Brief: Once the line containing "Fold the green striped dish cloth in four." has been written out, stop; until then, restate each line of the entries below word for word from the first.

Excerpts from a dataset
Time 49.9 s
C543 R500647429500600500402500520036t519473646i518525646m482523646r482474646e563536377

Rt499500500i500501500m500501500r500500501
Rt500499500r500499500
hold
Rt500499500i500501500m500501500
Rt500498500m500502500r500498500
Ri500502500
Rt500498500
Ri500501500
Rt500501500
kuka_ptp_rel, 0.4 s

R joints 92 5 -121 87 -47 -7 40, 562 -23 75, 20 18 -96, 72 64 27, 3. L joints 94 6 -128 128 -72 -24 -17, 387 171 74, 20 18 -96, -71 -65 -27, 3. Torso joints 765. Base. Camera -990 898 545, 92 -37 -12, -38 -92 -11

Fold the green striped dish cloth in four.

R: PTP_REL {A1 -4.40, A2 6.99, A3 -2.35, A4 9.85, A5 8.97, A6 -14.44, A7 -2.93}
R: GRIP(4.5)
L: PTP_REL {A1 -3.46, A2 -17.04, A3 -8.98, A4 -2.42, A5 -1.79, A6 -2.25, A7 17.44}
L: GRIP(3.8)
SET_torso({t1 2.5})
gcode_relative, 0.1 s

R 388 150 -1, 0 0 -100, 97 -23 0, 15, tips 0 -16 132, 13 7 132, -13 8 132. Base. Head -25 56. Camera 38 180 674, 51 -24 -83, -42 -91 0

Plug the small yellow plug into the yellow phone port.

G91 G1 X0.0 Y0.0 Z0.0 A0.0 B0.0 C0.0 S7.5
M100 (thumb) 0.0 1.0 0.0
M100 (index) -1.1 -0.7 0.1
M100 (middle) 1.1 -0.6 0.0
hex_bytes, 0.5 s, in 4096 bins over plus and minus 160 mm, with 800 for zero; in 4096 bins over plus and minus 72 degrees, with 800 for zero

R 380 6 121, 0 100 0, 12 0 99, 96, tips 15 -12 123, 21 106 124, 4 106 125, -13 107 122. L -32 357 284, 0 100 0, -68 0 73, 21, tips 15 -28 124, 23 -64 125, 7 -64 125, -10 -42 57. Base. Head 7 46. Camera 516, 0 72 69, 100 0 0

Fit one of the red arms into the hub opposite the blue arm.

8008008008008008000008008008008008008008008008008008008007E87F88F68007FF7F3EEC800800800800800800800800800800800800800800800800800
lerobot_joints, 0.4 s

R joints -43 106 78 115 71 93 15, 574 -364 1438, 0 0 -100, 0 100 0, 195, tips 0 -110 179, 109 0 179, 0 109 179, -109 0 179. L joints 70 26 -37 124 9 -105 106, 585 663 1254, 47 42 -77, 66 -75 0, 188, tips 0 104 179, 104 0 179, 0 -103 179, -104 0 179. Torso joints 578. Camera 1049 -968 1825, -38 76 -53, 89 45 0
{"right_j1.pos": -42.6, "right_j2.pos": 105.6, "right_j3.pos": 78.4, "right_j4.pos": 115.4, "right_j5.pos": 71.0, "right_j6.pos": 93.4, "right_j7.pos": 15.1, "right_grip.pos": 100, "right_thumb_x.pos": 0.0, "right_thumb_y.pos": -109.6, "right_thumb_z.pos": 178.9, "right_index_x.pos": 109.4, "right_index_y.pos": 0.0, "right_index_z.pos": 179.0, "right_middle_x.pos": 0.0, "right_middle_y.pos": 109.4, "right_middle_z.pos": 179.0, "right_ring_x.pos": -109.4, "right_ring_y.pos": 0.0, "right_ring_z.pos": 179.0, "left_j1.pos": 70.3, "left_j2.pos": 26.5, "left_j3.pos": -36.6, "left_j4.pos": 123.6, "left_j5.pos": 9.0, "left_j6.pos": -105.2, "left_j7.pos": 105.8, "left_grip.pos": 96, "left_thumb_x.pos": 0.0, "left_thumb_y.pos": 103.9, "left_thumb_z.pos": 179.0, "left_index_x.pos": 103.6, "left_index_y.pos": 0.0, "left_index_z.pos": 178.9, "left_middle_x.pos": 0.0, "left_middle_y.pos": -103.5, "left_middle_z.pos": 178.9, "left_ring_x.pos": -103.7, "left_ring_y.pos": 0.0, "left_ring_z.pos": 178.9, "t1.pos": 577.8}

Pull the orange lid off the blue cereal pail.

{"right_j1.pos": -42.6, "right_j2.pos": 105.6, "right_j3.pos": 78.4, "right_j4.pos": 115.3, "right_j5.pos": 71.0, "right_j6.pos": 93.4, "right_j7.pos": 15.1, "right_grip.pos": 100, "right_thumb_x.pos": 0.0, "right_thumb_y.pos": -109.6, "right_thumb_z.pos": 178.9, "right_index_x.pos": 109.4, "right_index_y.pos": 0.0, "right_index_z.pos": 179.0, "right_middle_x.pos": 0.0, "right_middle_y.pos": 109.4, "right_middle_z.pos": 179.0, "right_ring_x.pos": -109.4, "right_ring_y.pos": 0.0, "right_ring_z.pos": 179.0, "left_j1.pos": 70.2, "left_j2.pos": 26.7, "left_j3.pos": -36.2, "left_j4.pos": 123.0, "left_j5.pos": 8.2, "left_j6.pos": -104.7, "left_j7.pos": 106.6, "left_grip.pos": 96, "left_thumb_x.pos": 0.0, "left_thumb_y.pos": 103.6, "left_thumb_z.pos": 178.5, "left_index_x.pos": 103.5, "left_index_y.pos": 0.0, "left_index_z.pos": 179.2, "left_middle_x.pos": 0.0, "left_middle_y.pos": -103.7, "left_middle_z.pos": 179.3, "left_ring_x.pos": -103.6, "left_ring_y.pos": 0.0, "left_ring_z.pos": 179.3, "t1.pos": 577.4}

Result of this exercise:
Time 49.9 s
C543 R500647429500600500402500520036t519473646i518525646m482523646r482474646e563536377

Rt499500500i500501500m500501500r500500501
Rt500499500r500499500
hold
Rt500499500i500501500m500501500
Rt500498500m500502500r500498500
Ri500502500
Rt500498500
Ri500501500
Rt500501500
kuka_ptp_rel, 0.4 s

R joints 92 5 -121 87 -47 -7 40, 562 -23 75, 20 18 -96, 72 64 27, 3. L joints 94 6 -128 128 -72 -24 -17, 387 171 74, 20 18 -96, -71 -65 -27, 3. Torso joints 765. Base. Camera -990 898 545, 92 -37 -12, -38 -92 -11

Fold the green striped dish cloth in four.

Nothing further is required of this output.